A Spectral Approach for the Design of Experiments: Design, Analysis and Algorithms
This work addresses the challenge of designing efficient experiments for applications such as optimization and simulation, offering a new analytic and computational framework that improves performance in high-dimensional settings.
The paper tackles the problem of constructing high-quality space-filling sample designs by proposing a novel metric to trade-off uniformity and randomness, connecting it to spectral analysis, and developing an optimization framework. The result shows that the proposed spectral designs significantly outperform existing approaches, particularly in high dimensions (2 to 6), as demonstrated in applications like image reconstruction and surrogate modeling.
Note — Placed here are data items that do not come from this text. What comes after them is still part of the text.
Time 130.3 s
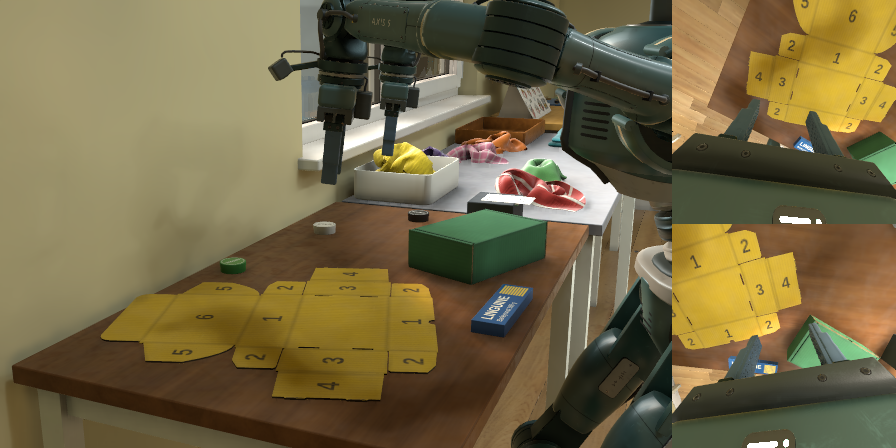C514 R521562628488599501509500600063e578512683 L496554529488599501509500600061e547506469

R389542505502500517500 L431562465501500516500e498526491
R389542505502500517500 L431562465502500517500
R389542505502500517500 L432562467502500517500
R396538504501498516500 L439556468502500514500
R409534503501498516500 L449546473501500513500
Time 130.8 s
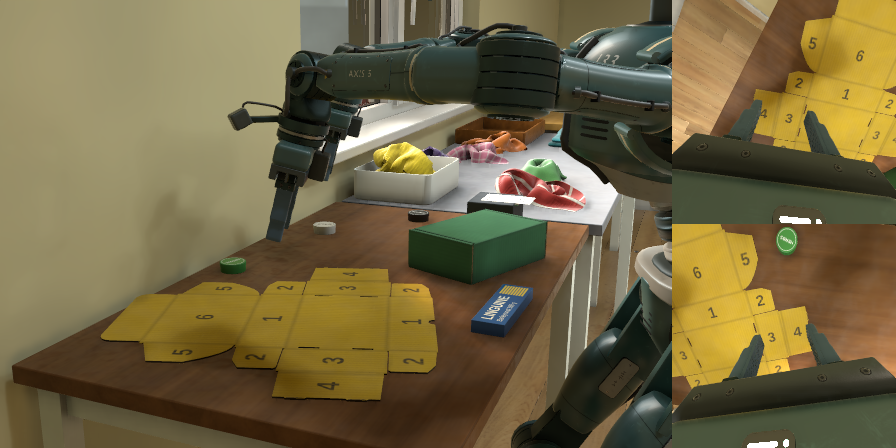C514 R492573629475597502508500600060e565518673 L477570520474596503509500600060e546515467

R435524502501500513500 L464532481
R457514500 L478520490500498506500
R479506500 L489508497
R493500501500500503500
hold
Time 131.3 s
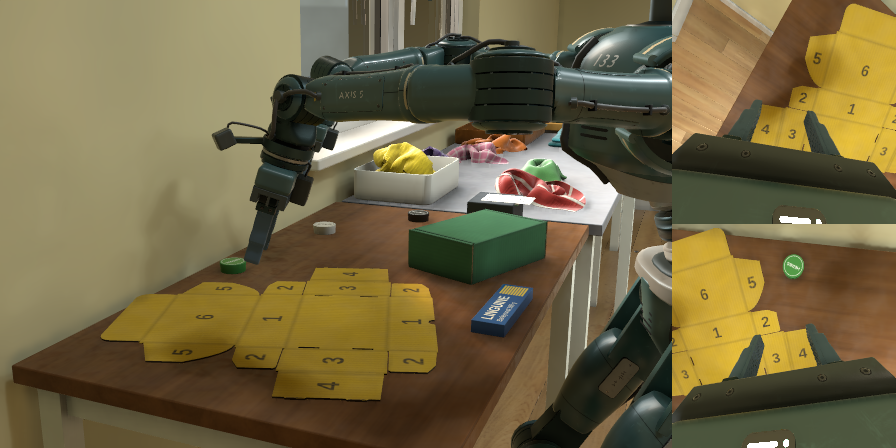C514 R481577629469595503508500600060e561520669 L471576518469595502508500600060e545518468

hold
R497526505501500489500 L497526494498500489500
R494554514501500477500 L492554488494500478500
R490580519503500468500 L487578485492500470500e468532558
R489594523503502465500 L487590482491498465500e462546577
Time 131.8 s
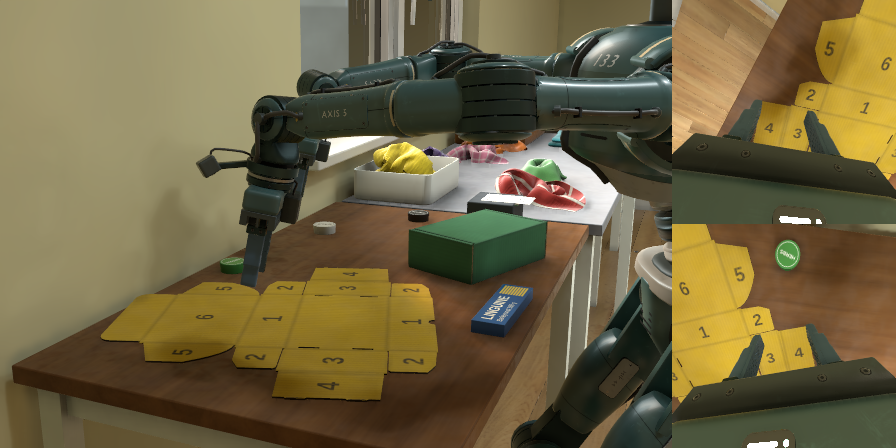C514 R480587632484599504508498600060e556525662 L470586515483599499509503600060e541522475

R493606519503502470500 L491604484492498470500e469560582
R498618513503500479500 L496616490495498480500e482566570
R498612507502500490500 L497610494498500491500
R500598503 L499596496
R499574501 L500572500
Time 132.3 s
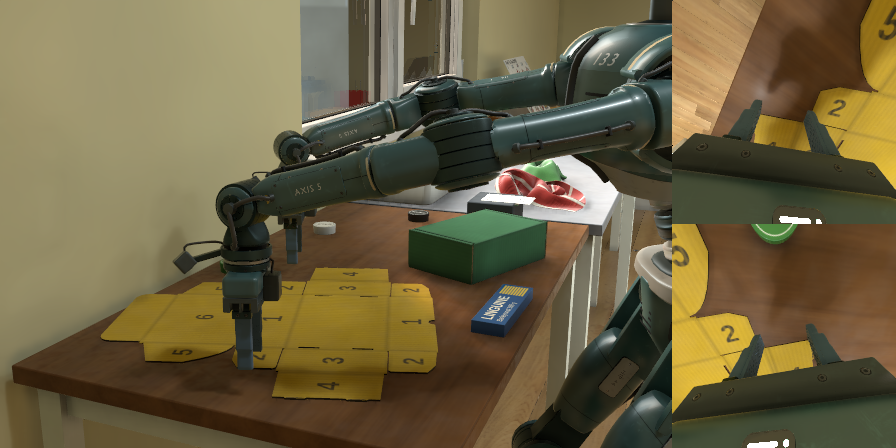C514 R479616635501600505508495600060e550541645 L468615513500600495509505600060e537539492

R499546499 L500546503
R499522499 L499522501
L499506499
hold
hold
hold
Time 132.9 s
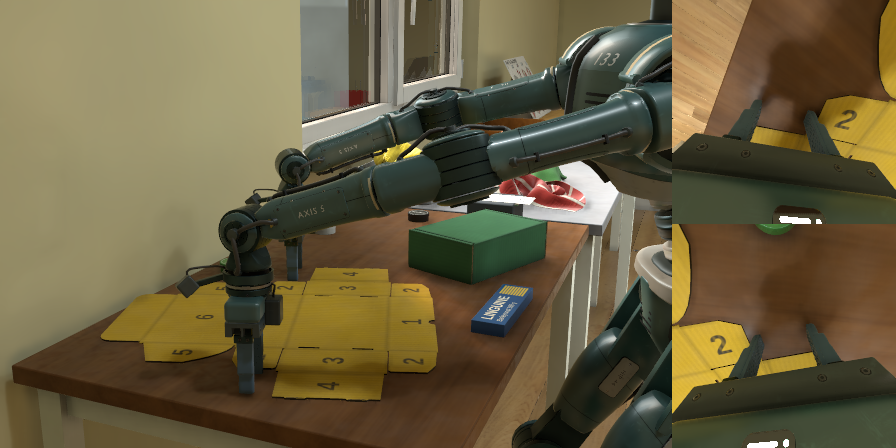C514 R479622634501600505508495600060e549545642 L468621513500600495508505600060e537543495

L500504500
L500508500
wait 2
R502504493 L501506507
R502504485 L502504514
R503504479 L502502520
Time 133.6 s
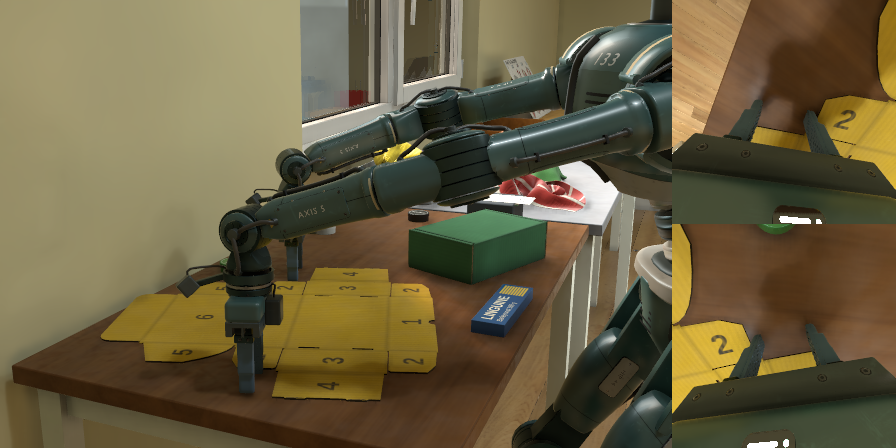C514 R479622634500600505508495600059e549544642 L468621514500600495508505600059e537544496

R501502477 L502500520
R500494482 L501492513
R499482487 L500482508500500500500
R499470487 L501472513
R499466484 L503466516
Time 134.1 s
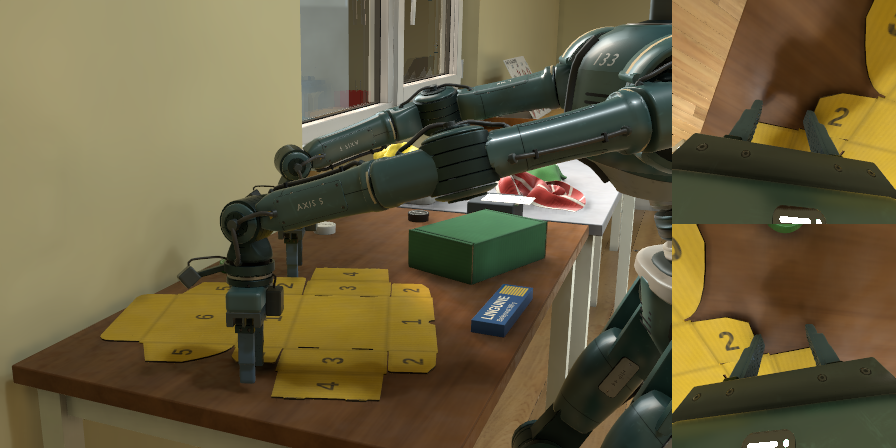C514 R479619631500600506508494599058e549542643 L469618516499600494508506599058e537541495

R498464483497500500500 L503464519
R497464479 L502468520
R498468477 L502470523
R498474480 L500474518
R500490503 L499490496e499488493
This paper proposes a new approach to construct high quality space-filling sample designs. First, we propose a novel technique to quantify the space-filling property and optimally trade-off uniformity and randomness in sample designs in arbitrary dimensions. Second, we connect the proposed metric (defined in the spatial domain) to the objective measure of the design performance (defined in the spectral domain). This connection serves as an analytic framework for evaluating the qualitative properties of space-filling designs in general. Using the theoretical insights provided by this spatial-spectral analysis, we derive the notion of optimal space-filling designs, which we refer to as space-filling spectral designs. Third, we propose an efficient estimator to evaluate the space-filling properties of sample designs in arbitrary dimensions and use it to develop an optimization framework to generate high quality space-filling designs. Finally, we carry out a detailed performance comparison on two different applications in 2 to 6 dimensions: a) image reconstruction and b) surrogate modeling on several benchmark optimization functions and an inertial confinement fusion (ICF) simulation code. We demonstrate that the propose spectral designs significantly outperform existing approaches especially in high dimensions.